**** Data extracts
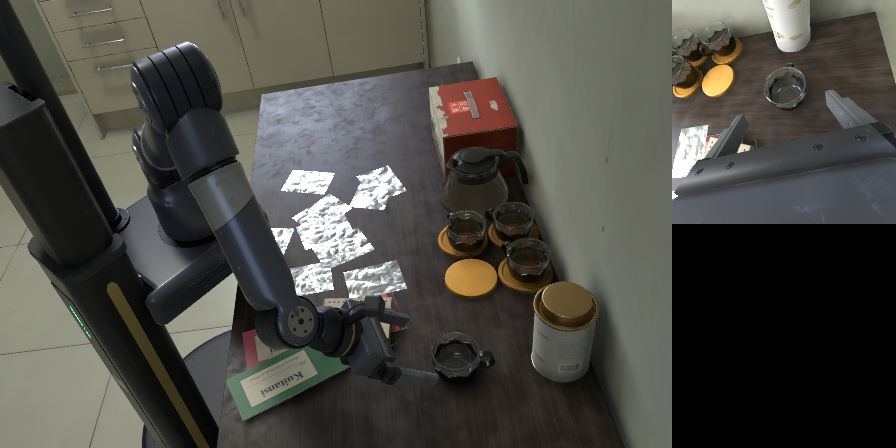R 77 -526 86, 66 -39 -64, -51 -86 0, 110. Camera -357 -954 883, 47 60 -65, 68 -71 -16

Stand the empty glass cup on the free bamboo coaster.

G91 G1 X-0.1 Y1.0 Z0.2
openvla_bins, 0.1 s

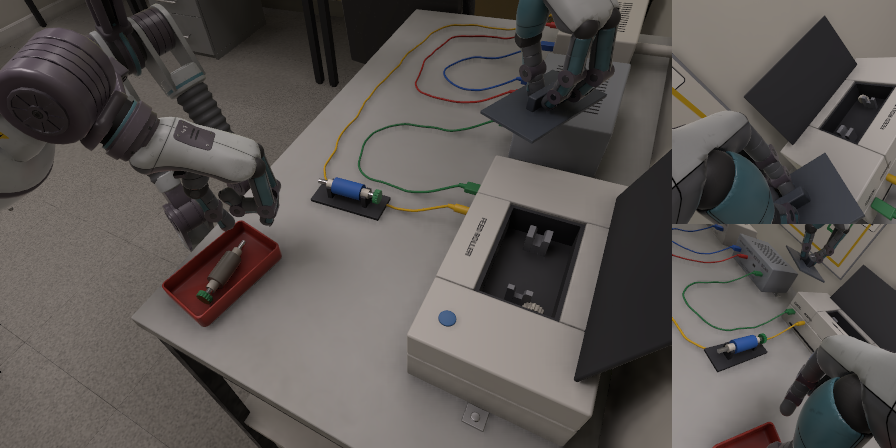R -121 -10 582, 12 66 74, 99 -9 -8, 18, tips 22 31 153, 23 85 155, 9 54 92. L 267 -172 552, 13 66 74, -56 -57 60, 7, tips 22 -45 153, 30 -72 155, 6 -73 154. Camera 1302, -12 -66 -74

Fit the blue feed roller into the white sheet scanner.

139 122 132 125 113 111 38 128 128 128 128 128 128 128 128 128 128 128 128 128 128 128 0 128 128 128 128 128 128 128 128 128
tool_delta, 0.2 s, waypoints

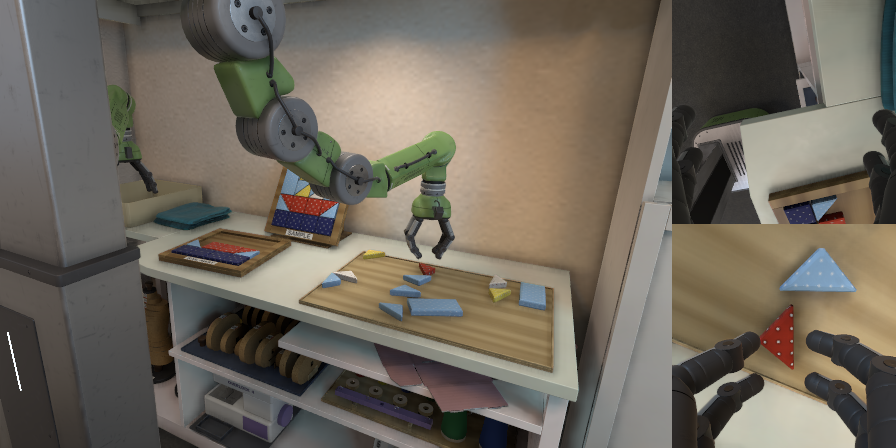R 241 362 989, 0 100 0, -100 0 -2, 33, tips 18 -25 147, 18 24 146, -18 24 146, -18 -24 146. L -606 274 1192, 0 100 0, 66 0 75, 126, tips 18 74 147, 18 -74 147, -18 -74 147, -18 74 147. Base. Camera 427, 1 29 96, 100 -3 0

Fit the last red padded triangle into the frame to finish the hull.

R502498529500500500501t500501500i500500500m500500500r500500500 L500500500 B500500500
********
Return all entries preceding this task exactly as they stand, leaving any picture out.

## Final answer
R 77 -526 86, 66 -39 -64, -51 -86 0, 110. Camera -357 -954 883, 47 60 -65, 68 -71 -16

Stand the empty glass cup on the free bamboo coaster.

G91 G1 X-0.1 Y1.0 Z0.2
openvla_bins, 0.1 s

R -121 -10 582, 12 66 74, 99 -9 -8, 18, tips 22 31 153, 23 85 155, 9 54 92. L 267 -172 552, 13 66 74, -56 -57 60, 7, tips 22 -45 153, 30 -72 155, 6 -73 154. Camera 1302, -12 -66 -74

Fit the blue feed roller into the white sheet scanner.

139 122 132 125 113 111 38 128 128 128 128 128 128 128 128 128 128 128 128 128 128 128 0 128 128 128 128 128 128 128 128 128
tool_delta, 0.2 s, waypoints

R 241 362 989, 0 100 0, -100 0 -2, 33, tips 18 -25 147, 18 24 146, -18 24 146, -18 -24 146. L -606 274 1192, 0 100 0, 66 0 75, 126, tips 18 74 147, 18 -74 147, -18 -74 147, -18 74 147. Base. Camera 427, 1 29 96, 100 -3 0

Fit the last red padded triangle into the frame to finish the hull.

R502498529500500500501t500501500i500500500m500500500r500500500 L500500500 B500500500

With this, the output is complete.